BRCA 1 and BRCA 2 are two key fighters in the war against cancer. These genes are known as tumor suppressors because they prevent breast, ovarian, and other types of cells from developing and dividing too quickly or uncontrollably when they are functioning properly. Any change or mutation in any of the aforementioned genes impairs this normal function.

Every woman possesses the BRCA 1 and BRCA 2 genes, but only a small percentage of them have mutations. If one of your parents carries the BRCA 1 or BRCA 2 gene mutation, your risk of developing breast cancer or ovarian cancer increases.

Although not every woman with a BRCA 1 or BRCA 2 gene mutation will get breast or ovarian cancer, having one of these mutations also doesn't make you less likely to have these diseases.

According to statistics, 30 out of 100 women will develop ovarian cancer by the time they are 70 years old, and 50 out of 100 women with BRCA gene mutations are likely to develop breast cancer at this time.

How are these mutations going to be found in a woman? Genetic testing provides the solution. BRCA 1 and BRCA 2 gene mutations are searched for during genetic testing for hereditary breast cancer. The next crucial step after genetic testing is genetic counseling, which is essential enough to comprehend test results and inform subsequent actions.

The BRCA gene test is a blood examination that utilizes DNA analysis to find problematic variations (mutations) in either of the two genes that increase the risk of developing breast cancer, BRCA1 or BRCA2. Anyone with a personal or family history of breast cancer or ovarian cancer is advised to get their BRCA gene tested.

Who should think about getting a BRCA gene test?

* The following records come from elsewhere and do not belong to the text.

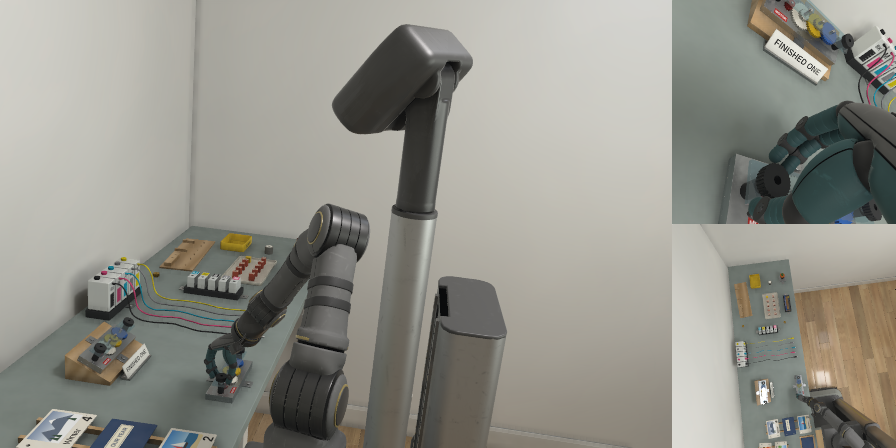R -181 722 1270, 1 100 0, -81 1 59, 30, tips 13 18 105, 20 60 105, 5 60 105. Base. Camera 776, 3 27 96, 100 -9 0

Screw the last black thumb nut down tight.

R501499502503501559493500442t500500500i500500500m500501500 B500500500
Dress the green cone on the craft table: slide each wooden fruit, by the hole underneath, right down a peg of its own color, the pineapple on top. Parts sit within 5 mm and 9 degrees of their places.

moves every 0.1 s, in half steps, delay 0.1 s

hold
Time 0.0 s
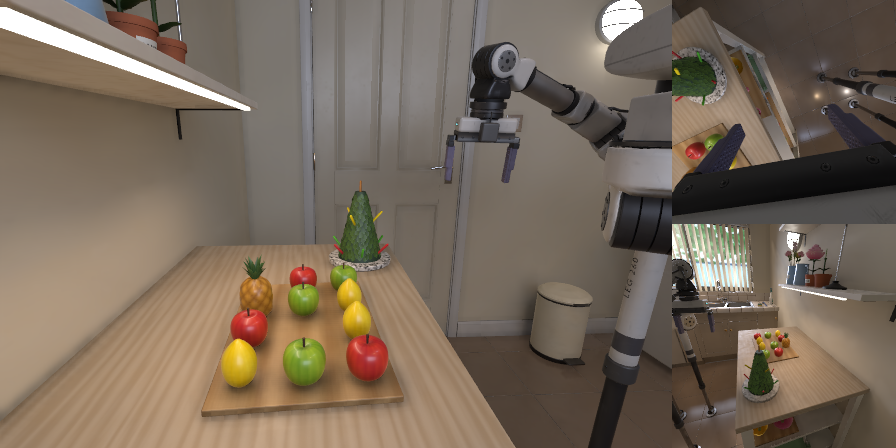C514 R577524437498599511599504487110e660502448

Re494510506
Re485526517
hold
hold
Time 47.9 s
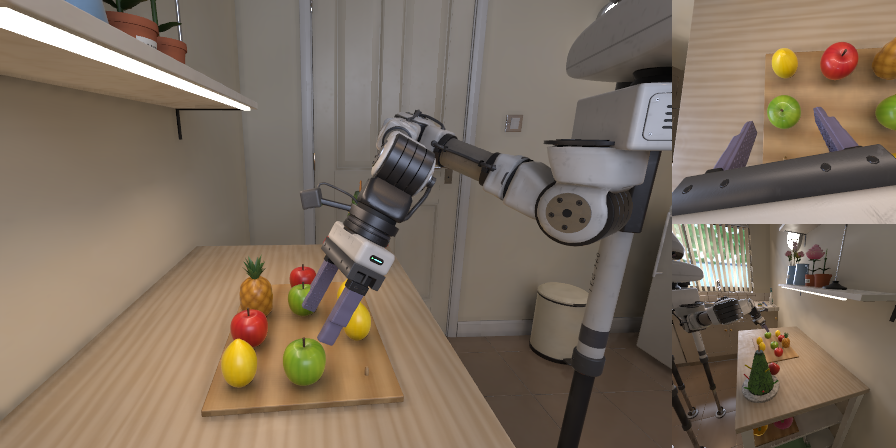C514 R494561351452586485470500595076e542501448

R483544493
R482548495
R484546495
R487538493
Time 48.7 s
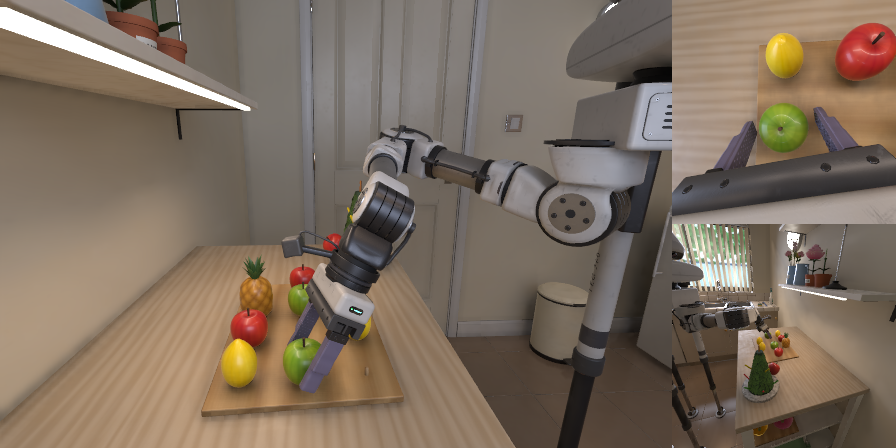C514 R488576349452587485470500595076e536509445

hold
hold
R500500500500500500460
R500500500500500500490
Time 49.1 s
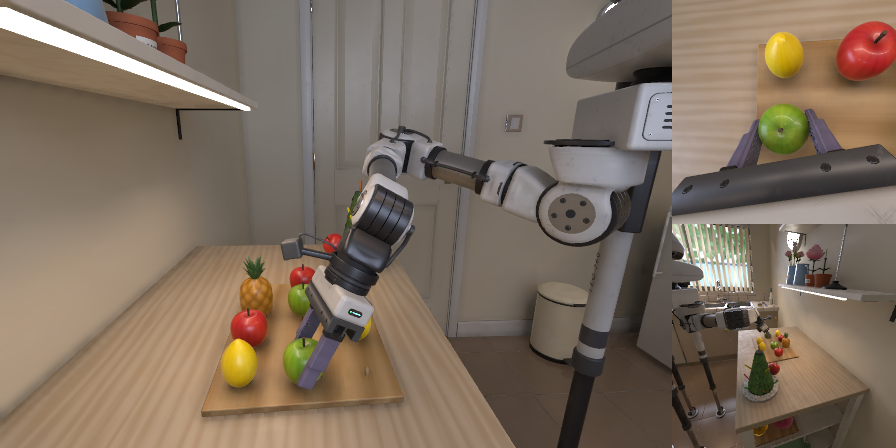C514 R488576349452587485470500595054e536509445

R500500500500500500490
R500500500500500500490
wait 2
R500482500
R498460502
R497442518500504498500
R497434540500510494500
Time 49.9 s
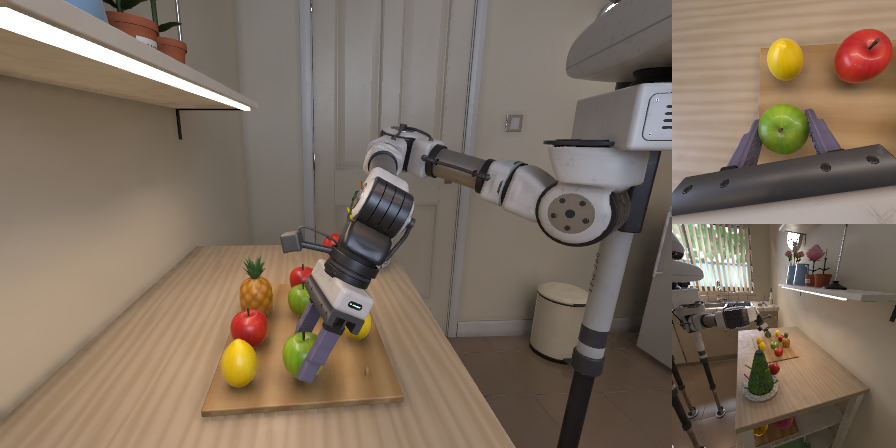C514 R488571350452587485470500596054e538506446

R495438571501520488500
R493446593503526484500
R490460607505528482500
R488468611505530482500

It is particularly carried out for people who are more likely to have a hereditary gene mutation that raises the risk of breast and ovarian cancer, as well as if you have:

• An individual's history of breast cancer before age 45.
• One or more relatives who have breast cancer, a personal history of breast cancer diagnosed before age 50 and a second primary breast cancer, or a limited or unrecorded family medical history.
• Having had triple-negative breast cancer at age 60 or younger.
• A personal history of at least two different cancers.
• A personal ovarian cancer history.
• Two or more blood relatives, such as your parents, siblings, or children, have a history of breast cancer in their early years.
• A family member who carries the BRCA1 or BRCA2 mutation.
• A family or relatives with a cancer history.

There might be further genetic tests to take into account, though. Based on your personal and family history, a genetic counselor can assist you in deciding what additional genetic testing options could be available.

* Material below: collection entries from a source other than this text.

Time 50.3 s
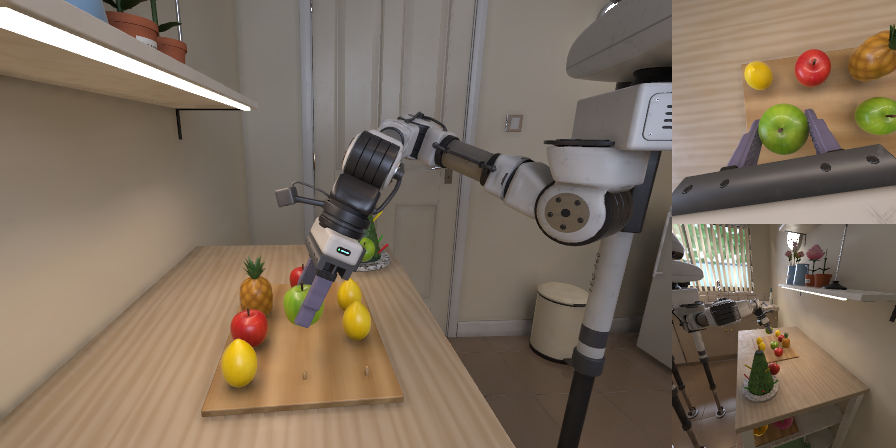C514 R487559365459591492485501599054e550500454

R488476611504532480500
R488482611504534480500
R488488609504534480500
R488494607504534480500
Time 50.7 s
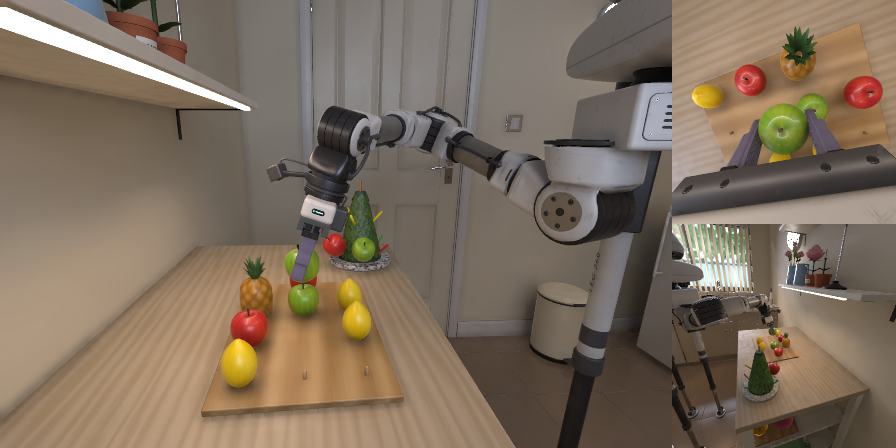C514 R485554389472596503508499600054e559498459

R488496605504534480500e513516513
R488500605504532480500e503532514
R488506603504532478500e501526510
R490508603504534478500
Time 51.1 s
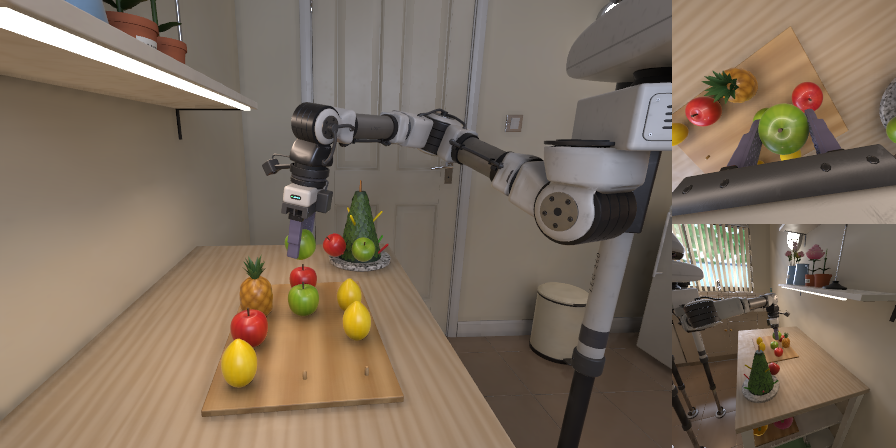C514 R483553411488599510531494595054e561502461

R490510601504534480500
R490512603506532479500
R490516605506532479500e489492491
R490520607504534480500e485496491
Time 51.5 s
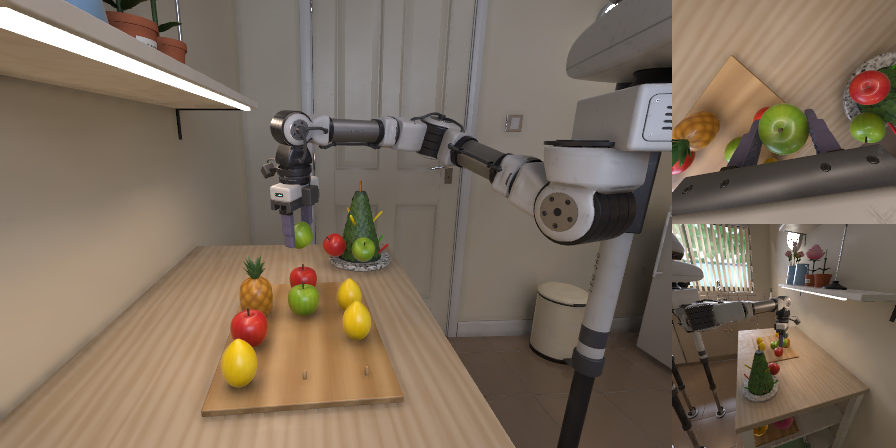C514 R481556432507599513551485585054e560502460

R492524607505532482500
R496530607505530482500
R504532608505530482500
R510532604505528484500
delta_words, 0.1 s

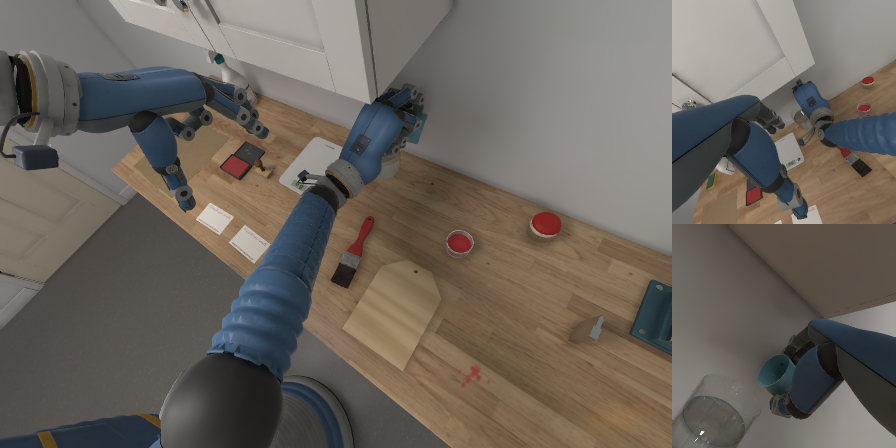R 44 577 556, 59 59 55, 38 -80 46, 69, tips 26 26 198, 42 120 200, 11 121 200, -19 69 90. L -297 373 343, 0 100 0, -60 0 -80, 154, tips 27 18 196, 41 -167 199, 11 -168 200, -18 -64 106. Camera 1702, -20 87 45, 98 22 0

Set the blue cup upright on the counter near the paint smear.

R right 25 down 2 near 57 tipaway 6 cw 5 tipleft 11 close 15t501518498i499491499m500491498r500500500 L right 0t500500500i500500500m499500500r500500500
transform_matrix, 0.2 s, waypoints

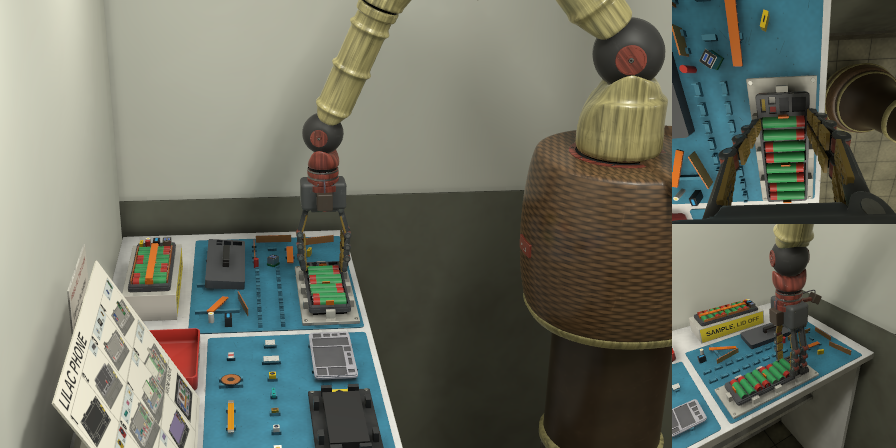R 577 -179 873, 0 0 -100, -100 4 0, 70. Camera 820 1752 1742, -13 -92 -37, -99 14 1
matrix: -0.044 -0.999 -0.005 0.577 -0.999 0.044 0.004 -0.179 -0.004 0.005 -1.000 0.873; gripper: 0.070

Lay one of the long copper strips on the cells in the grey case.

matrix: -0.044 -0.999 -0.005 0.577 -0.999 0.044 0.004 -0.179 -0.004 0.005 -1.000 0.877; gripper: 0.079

Those who have inherited a risky BRCA1 or BRCA2 variation have a number of alternatives for lowering their risk of developing cancer. These include improved screening, chemoprevention, and risk-reducing surgery (also known as prophylactic surgery).

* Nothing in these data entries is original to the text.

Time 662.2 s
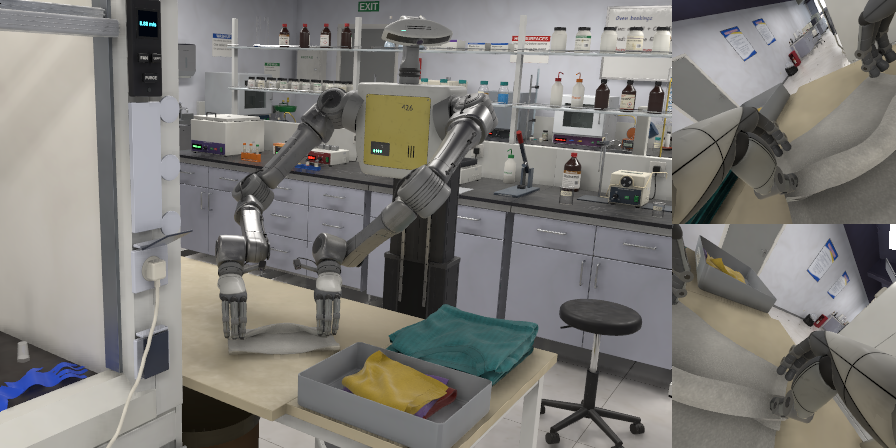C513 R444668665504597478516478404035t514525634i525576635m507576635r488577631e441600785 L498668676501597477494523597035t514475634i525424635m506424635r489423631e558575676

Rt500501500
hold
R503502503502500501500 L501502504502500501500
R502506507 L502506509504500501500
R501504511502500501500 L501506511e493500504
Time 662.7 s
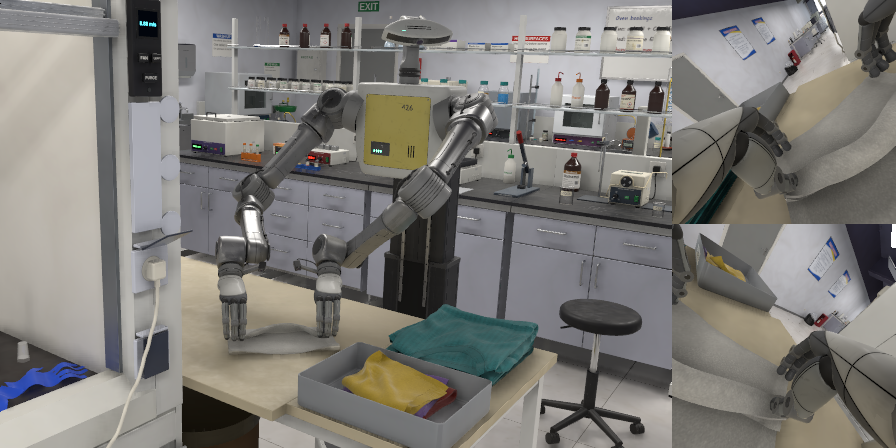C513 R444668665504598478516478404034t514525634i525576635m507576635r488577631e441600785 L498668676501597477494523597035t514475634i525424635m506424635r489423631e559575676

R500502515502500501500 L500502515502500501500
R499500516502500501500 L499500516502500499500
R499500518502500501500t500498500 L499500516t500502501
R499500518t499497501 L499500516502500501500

Breast cancers with detrimental BRCA1 variations are more likely to be "triple-negative cancers" (that is, the breast cancer cells do not exhibit estrogen receptors, progesterone receptors, or significant quantities of HER2/neu protein) than unpredictable breast cancers or breast cancers with damaging BRCA2 variants. Compared to other kinds of breast cancer, triple-negative malignancies are more difficult to treat and have a worse prognosis.